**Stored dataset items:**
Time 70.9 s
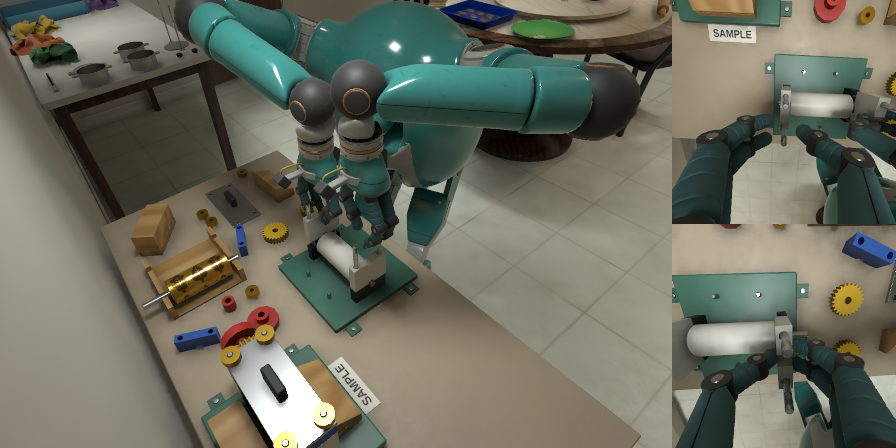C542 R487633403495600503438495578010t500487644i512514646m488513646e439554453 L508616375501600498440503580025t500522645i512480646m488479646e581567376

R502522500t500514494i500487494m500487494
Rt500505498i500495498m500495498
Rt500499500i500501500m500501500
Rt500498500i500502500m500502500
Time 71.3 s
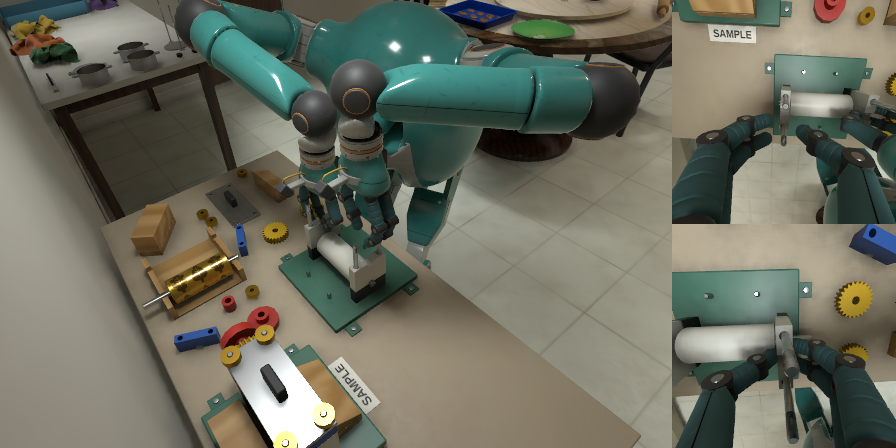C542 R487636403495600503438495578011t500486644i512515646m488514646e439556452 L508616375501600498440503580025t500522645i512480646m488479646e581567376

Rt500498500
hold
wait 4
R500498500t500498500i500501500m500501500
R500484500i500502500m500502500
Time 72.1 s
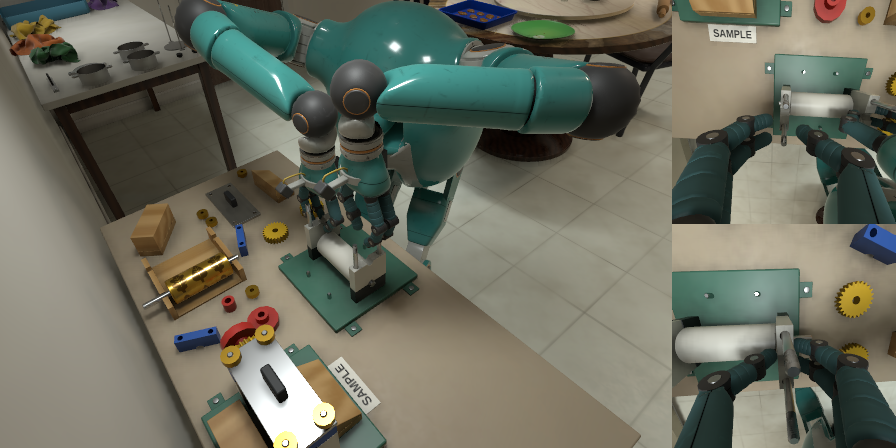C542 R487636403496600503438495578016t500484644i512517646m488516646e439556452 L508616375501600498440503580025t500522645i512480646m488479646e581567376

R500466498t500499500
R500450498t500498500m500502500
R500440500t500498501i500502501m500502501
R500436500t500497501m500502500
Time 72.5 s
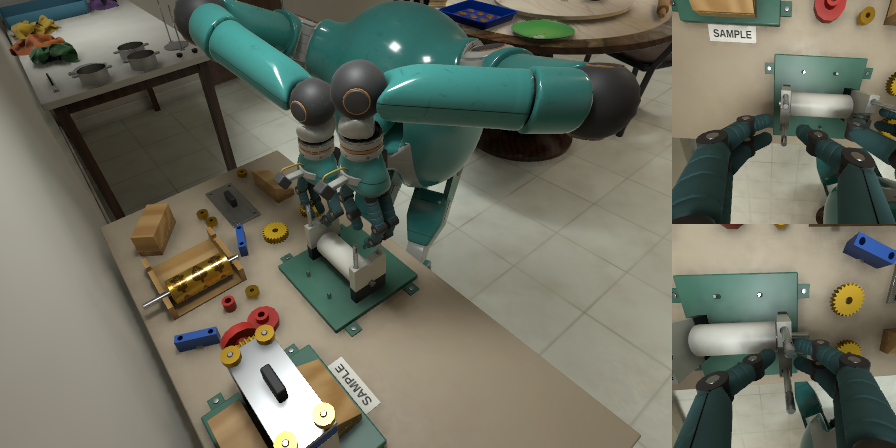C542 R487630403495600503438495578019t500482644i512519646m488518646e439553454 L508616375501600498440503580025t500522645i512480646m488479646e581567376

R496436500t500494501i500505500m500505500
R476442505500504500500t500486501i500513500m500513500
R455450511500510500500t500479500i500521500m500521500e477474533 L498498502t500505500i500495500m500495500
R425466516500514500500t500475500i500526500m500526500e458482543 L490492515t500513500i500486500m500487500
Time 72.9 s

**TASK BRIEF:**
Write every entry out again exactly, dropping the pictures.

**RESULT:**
Time 70.9 s
C542 R487633403495600503438495578010t500487644i512514646m488513646e439554453 L508616375501600498440503580025t500522645i512480646m488479646e581567376

R502522500t500514494i500487494m500487494
Rt500505498i500495498m500495498
Rt500499500i500501500m500501500
Rt500498500i500502500m500502500
Time 71.3 s
C542 R487636403495600503438495578011t500486644i512515646m488514646e439556452 L508616375501600498440503580025t500522645i512480646m488479646e581567376

Rt500498500
hold
wait 4
R500498500t500498500i500501500m500501500
R500484500i500502500m500502500
Time 72.1 s
C542 R487636403496600503438495578016t500484644i512517646m488516646e439556452 L508616375501600498440503580025t500522645i512480646m488479646e581567376

R500466498t500499500
R500450498t500498500m500502500
R500440500t500498501i500502501m500502501
R500436500t500497501m500502500
Time 72.5 s
C542 R487630403495600503438495578019t500482644i512519646m488518646e439553454 L508616375501600498440503580025t500522645i512480646m488479646e581567376

R496436500t500494501i500505500m500505500
R476442505500504500500t500486501i500513500m500513500
R455450511500510500500t500479500i500521500m500521500e477474533 L498498502t500505500i500495500m500495500
R425466516500514500500t500475500i500526500m500526500e458482543 L490492515t500513500i500486500m500487500
Time 72.9 s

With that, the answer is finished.